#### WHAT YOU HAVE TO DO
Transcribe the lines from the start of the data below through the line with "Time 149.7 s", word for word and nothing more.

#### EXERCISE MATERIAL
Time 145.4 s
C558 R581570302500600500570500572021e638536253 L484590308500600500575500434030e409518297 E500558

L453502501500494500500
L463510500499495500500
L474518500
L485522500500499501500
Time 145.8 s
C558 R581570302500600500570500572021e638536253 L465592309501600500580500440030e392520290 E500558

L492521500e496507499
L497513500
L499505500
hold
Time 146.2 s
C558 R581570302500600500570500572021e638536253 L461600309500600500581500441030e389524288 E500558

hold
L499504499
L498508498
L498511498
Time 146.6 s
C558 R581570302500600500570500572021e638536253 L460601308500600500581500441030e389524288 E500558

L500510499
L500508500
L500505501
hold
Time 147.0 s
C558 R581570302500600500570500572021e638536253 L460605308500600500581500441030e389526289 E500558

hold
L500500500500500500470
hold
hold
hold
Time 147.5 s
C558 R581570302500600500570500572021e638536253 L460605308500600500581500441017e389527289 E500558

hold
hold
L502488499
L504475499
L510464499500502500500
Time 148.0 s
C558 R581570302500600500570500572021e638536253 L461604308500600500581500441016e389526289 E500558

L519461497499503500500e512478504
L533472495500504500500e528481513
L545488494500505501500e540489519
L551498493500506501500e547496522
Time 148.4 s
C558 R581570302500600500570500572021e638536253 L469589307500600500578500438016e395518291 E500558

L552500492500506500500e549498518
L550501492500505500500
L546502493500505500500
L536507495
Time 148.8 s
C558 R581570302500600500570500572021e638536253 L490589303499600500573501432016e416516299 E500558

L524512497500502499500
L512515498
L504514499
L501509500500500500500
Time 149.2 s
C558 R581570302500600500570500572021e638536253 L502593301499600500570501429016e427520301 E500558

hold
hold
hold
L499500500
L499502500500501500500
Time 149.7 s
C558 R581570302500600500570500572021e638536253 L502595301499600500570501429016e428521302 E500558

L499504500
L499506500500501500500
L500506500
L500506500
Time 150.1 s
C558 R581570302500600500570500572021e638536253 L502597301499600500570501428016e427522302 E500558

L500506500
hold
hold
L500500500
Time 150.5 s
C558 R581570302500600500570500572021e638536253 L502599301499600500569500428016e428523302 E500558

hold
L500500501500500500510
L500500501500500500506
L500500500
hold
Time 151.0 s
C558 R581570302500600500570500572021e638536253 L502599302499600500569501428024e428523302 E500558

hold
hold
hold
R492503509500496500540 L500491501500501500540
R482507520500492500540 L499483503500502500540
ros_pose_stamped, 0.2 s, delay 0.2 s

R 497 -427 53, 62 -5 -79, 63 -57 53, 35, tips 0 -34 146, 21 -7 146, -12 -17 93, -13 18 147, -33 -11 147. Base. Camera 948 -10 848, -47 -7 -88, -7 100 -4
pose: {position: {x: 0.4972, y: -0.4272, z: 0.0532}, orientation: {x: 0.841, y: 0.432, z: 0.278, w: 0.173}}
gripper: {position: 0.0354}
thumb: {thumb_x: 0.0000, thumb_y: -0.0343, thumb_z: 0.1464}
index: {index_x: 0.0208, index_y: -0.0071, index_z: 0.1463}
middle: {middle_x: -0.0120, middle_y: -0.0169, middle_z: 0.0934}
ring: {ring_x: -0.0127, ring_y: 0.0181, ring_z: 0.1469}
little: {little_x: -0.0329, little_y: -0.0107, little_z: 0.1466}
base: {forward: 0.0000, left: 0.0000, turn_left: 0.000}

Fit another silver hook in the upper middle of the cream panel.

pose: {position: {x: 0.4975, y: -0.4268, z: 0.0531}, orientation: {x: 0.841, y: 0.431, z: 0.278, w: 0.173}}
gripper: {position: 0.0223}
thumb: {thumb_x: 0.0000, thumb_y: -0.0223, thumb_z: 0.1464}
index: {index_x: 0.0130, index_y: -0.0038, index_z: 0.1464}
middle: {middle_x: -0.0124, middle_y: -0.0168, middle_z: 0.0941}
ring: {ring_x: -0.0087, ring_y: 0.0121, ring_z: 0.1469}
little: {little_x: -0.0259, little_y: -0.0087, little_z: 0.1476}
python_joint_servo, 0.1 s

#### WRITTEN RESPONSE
Time 145.4 s
C558 R581570302500600500570500572021e638536253 L484590308500600500575500434030e409518297 E500558

L453502501500494500500
L463510500499495500500
L474518500
L485522500500499501500
Time 145.8 s
C558 R581570302500600500570500572021e638536253 L465592309501600500580500440030e392520290 E500558

L492521500e496507499
L497513500
L499505500
hold
Time 146.2 s
C558 R581570302500600500570500572021e638536253 L461600309500600500581500441030e389524288 E500558

hold
L499504499
L498508498
L498511498
Time 146.6 s
C558 R581570302500600500570500572021e638536253 L460601308500600500581500441030e389524288 E500558

L500510499
L500508500
L500505501
hold
Time 147.0 s
C558 R581570302500600500570500572021e638536253 L460605308500600500581500441030e389526289 E500558

hold
L500500500500500500470
hold
hold
hold
Time 147.5 s
C558 R581570302500600500570500572021e638536253 L460605308500600500581500441017e389527289 E500558

hold
hold
L502488499
L504475499
L510464499500502500500
Time 148.0 s
C558 R581570302500600500570500572021e638536253 L461604308500600500581500441016e389526289 E500558

L519461497499503500500e512478504
L533472495500504500500e528481513
L545488494500505501500e540489519
L551498493500506501500e547496522
Time 148.4 s
C558 R581570302500600500570500572021e638536253 L469589307500600500578500438016e395518291 E500558

L552500492500506500500e549498518
L550501492500505500500
L546502493500505500500
L536507495
Time 148.8 s
C558 R581570302500600500570500572021e638536253 L490589303499600500573501432016e416516299 E500558

L524512497500502499500
L512515498
L504514499
L501509500500500500500
Time 149.2 s
C558 R581570302500600500570500572021e638536253 L502593301499600500570501429016e427520301 E500558

hold
hold
hold
L499500500
L499502500500501500500
Time 149.7 s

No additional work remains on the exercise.